7. Conclusions Under the low-carbon environment, this paper examines an O2O retail supply chain consisting of one manufacturer and one retailer with the cap-and-trade regulation. A giant retailer who has access to both online and offline shops and adopt consistent pricing strategy is considered. In our model, the manufacturer’s low-carbon innovation and the retailer’s low-carbon promotion are both taken into account. Further, the consumers are assumed to be of environmental consciousness. Three decision models are constructed and analyzed: without cap-and-trade regulation, cap-and-trade regulation based on grandfathering mechanism, and cap-and-trade regulation based on benchmarking mechanism. The main findings of this paper are summarized as follows. (1) It is found that consumers’ preference for low-carbon products can push both the manufacturer and the retailer to increase 42

low-carbon investment. Furthermore, the results imply that consumers’ low-carbon preference is profitable for the supply chain.

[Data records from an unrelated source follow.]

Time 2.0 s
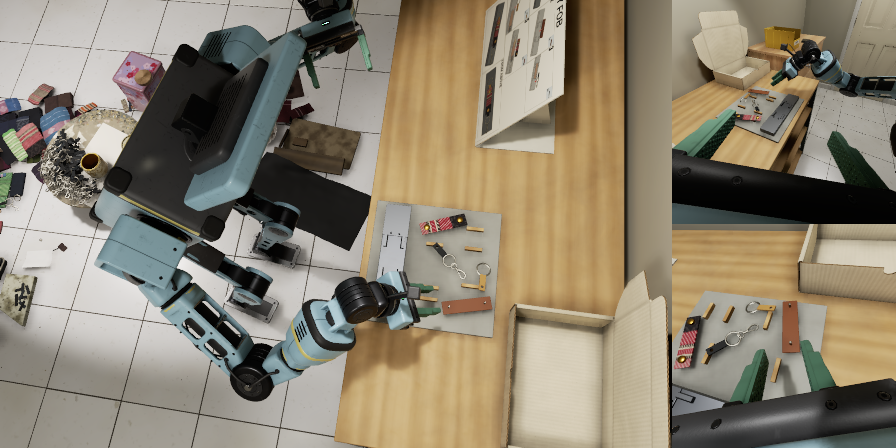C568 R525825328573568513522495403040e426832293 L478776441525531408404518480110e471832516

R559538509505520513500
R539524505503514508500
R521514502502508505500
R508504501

Thus, it is necessary for the government and the supply chain members to build low-carbon environment and make more citizens care about the low-carbon level of the products. (2) By analyzing both the grandfathering mechanism and the benchmarking methodology, this work discovers that though a strict cap can influence the decisions of supply chain members, it cannot reflect in the decisions directly. Compared with the grandfathering mechanism, the benchmarking mechanism can more effectively push the manufacturers, especially the high-emissions ones, to produce low-carbon products and take actions to curb emissions. Simultaneously, the benchmarking mechanism can also motivate the retailer to promote low-carbon products. In other words, the benchmarking mechanism can more effectively push the supply chain members to turn to greener production and operation patterns. Thus, the cap-and-trade regulation with benchmarking mechanism is beneficial to improve the market coverage of low-carbon products. (3) From the social welfare perspective, it is more effective for the government to use grandfathering mechanism for low-carbon-emission firms and use benchmarking mechanism for high-carbon-emission firms. Furthermore, under certain circumstances, the benchmarking allocation method would be more suitable for sustainable development. The government is expected to establish the benchmarks in a certain interval and the retailer should encourage consumers to pick-up the cargo by themselves in the offline shop. The cooperation between the government and the supply chain members can help attain the economic and environmental goals. (4) Numerical analysis indicates that the cap-and-trade regulation contributes more social welfare when it covers the high-carbon-emission firms. In addition, the effectiveness of the cap-and-trade regulation weakens for the firm who has a high emission reduction cost. Furthermore, a loose carbon policy results in higher carbon emissions in the supply chain while brings higher social welfare. 43

This research can be extended in several directions in future work. First, we in this work consider a retailer-dominated O2O supply chain. We can further discuss a manufacturer-dominated O2O supply chain. Second, we suppose that the total carbon emissions are linear in production quantity. In practice, the calculation of carbon emissions is more complicated. Therefore, some other description should be considered in the future. Third, our research focuses on the operational decisions under symmetric information. In reality, the consciousness of carbon disclosure among enterprises is weak. Thus the carbon emission information may be asymmetric among enterprises. Therefore, an interesting extension is to consider the dual-channel supply chain under asymmetric carbon information.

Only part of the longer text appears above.